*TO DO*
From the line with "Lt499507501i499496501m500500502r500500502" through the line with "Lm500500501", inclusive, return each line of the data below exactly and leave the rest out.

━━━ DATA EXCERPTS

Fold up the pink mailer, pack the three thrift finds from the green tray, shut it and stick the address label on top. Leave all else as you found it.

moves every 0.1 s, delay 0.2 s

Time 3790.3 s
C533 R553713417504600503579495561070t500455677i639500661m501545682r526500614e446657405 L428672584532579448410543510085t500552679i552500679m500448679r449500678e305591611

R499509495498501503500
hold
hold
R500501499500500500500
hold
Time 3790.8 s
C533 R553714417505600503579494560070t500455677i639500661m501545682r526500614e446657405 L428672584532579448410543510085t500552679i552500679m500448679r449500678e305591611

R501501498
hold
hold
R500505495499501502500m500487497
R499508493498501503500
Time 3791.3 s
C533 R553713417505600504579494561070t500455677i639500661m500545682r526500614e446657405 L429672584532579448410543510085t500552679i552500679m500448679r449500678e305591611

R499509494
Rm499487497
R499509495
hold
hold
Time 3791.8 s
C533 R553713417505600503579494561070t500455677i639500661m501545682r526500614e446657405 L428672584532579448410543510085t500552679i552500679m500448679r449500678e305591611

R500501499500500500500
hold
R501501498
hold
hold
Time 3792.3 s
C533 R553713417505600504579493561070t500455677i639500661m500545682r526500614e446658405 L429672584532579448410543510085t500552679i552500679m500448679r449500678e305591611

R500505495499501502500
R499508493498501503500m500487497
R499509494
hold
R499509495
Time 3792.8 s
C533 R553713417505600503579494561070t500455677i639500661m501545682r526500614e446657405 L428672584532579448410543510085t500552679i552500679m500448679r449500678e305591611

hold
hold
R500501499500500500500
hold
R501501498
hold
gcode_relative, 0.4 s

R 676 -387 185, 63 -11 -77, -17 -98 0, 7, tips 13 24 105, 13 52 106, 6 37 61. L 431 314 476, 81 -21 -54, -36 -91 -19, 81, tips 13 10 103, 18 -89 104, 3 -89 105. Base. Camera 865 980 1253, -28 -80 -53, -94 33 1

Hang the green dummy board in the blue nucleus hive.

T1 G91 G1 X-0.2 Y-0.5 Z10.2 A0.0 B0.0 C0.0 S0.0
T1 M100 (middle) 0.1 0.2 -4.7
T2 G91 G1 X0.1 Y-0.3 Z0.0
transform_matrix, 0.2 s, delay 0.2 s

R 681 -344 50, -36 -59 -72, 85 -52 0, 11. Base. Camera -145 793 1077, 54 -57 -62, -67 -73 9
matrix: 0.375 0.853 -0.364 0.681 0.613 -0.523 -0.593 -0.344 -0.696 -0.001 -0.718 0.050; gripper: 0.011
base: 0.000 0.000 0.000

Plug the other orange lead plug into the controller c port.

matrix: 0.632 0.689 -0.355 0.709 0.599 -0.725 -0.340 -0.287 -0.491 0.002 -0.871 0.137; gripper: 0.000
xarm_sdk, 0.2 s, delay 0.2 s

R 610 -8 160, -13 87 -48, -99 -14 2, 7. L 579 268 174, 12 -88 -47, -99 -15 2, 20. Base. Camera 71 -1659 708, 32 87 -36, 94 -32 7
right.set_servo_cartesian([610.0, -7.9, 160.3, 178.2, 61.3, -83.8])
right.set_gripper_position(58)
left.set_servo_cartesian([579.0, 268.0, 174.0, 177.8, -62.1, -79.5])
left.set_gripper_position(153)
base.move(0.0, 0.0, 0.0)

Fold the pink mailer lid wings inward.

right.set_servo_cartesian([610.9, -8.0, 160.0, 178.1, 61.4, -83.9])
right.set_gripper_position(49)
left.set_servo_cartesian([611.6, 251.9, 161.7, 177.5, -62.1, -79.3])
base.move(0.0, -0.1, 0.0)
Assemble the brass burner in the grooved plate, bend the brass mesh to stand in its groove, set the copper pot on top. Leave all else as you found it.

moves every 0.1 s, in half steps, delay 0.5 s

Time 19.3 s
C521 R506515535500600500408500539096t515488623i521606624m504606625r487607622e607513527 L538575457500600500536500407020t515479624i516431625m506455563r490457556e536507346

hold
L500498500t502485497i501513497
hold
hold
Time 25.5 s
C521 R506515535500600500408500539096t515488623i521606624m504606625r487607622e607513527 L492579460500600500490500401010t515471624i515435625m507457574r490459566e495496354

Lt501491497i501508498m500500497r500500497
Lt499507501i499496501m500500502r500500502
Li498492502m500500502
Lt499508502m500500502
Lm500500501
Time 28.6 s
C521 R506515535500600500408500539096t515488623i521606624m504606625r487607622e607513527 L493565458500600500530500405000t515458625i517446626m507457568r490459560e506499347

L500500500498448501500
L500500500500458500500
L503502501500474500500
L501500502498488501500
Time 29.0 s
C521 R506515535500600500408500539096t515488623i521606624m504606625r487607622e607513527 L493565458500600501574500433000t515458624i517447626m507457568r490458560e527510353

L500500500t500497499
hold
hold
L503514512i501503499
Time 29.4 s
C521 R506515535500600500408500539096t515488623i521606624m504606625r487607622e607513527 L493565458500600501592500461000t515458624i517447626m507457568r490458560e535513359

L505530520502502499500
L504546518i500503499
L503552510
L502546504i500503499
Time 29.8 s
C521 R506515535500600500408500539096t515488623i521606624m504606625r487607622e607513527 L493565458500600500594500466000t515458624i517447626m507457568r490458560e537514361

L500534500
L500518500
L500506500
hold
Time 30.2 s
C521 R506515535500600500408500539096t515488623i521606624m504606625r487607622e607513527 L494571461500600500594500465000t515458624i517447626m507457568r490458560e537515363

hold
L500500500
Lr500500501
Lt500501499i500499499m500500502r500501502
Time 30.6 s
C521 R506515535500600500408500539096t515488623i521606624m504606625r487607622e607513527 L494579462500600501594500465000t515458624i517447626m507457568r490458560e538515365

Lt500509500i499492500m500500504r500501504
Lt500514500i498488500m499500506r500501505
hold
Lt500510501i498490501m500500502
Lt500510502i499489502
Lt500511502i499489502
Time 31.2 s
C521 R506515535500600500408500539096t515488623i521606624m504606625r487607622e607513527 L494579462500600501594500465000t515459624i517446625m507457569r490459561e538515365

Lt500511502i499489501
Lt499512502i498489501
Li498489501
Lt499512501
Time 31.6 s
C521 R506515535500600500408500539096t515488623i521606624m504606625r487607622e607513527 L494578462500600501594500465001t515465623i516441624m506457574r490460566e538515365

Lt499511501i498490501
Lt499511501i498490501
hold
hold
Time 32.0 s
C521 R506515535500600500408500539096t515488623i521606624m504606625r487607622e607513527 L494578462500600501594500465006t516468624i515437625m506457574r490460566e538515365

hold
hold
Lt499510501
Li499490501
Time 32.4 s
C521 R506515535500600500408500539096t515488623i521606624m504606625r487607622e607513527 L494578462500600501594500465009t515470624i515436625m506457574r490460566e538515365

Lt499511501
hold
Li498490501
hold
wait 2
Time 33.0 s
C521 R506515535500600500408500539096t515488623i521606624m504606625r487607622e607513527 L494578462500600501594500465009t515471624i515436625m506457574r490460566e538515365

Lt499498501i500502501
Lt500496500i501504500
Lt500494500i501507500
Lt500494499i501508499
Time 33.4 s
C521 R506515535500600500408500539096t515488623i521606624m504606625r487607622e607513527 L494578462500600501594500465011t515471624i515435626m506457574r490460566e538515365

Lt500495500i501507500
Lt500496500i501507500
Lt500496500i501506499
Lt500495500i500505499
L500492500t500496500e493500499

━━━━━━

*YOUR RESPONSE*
Lt499507501i499496501m500500502r500500502
Li498492502m500500502
Lt499508502m500500502
Lm500500501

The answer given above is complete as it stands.